Elizabeth stood and rested her hand on Angus’s shoulder, steadying herself, as she concluded her thoughts. “When someone we love dies, we don’t remember them as flawed and real, we remember them as we need to remember them, in ways which comfort us. They become not as they were but how we need them to be. Eve cannot compete with an idealized memory, Moira. No one can. And no one should have to.”
Moira sat, staring at the ground, lost in the words she had waited too long to hear.
“Well, Betty,” Angus said, “I think we’ve said all we can for now. It is up to our girl to find her way.”
*
Startled by the front door opening, Eve stood from the sofa, her packed rucksack resting against her legs. “Moira?”
“No.” Alice stood scowling at Eve.
“Is Moira with you?” Eve asked, looking past Alice, hoping that Moira was just behind her. She wasn’t. Eve folded her arms. “What do you want?”
“I just wanted to drop off these things for M
oira. I didn’t realize you’d still be here.” Alice rested a notebook, accompanied by a chocolate cake wrapped in cling film, on the table. She placed a note on top of the book.
“Why did you think I wouldn’t be here?” Eve asked, fearful of the answer.
“Well, Moira couldn’t have made it clearer that she doesn’t want you. I heard you rowing in the garden—it was impossible not to hear you.” Alice shrugged. She then narrowed her eyes and asked with a suspicious tone, “Why haven’t you left?”
“Sorry to disappoint you, Alice.” Eve looked at the cake. “I can see you’ve come ready to celebrate.”

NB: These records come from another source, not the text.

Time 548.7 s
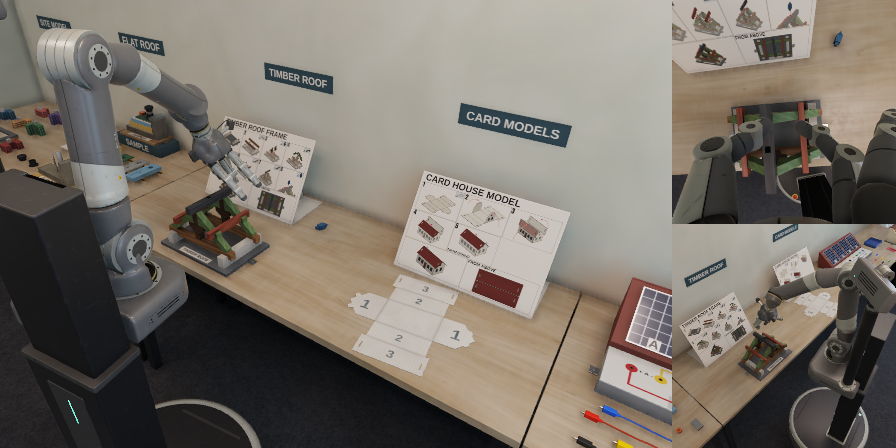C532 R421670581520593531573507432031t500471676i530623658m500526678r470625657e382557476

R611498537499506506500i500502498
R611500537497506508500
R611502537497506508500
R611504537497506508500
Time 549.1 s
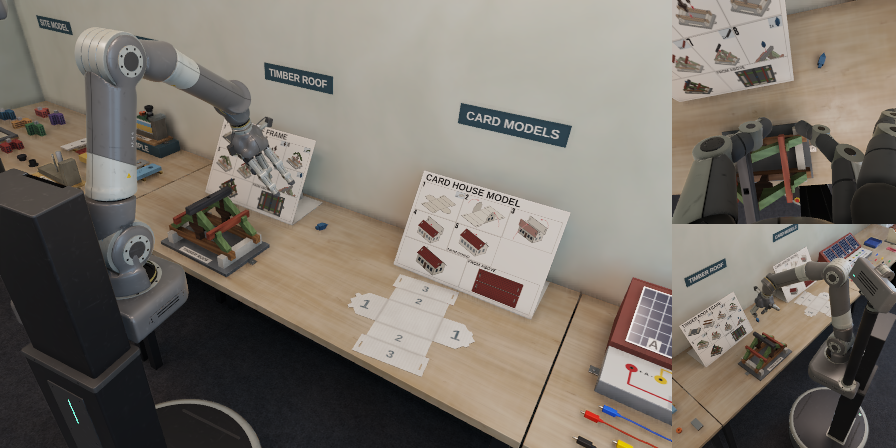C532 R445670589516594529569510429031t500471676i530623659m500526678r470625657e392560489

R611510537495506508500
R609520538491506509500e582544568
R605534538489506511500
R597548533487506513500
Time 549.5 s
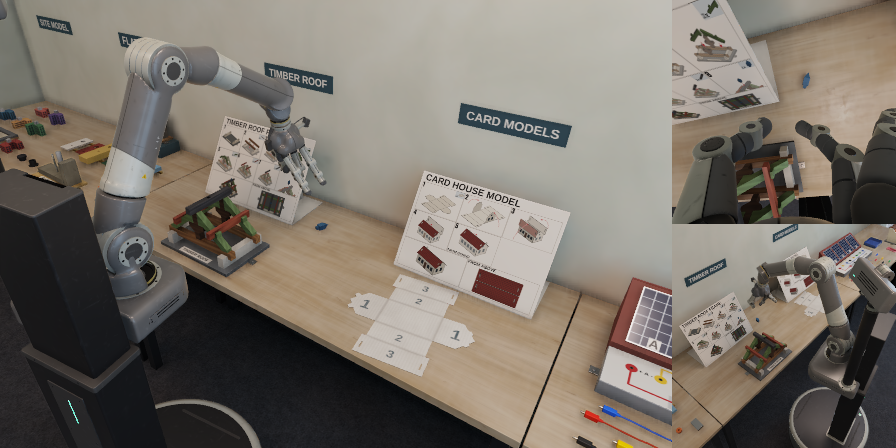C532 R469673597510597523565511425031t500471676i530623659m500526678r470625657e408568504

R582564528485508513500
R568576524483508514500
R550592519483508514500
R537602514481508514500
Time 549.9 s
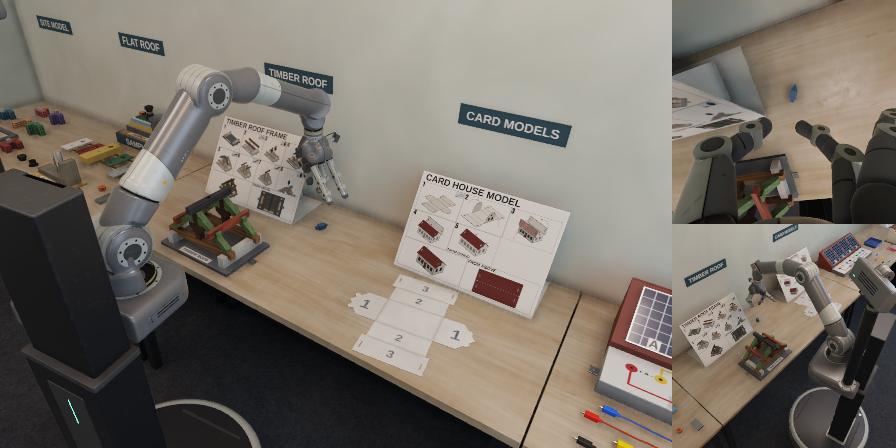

“If you must know, I came to see how Moira was, she wasn’t in work. God only knows what state she’s in. I hope you realize how much you’ve hurt her.”
“What? How much I’ve hurt her? Take a look around you, Alice, I’m not the one who’s stormed off because she wouldn’t talk.”
“That’s because she doesn’t, she doesn’t talk. Certainly not about anything that matters. Take it from me, if you’re expecting her to pour out her feelings, then you’ll be waiting a very long time. So why don’t you go home. Go on, just go!”
“Fuck off, Alice! You don’t get to tell me what to do.”
“Go home, please just go home.” Alice’s voice wavered.
“No, Alice.”
“Why not?”
Alice’s pleading tone prompted Eve to sit down. She replied, exhausted, “Because I love her.”
“I know. I heard you tell her,” Alice admitted, the merest hint of pity in her voice. “And I didn’t hear her tell you she loved you back. That’s why you might as well just leave. There’s no point.” Alice quickly turned to leave.
“But there’s no point to anything without her,” Eve said, trying desperately not to cry again in front of Alice.
Alice glanced back at Eve, and then left without another word.
*
When Moira finally summoned the courage to return home as dusk fell over Newland, her heart sank into her stomach when she saw the note on her table. The croft was empty. The note would be from Eve. It would contain her parting words, wounded and cold.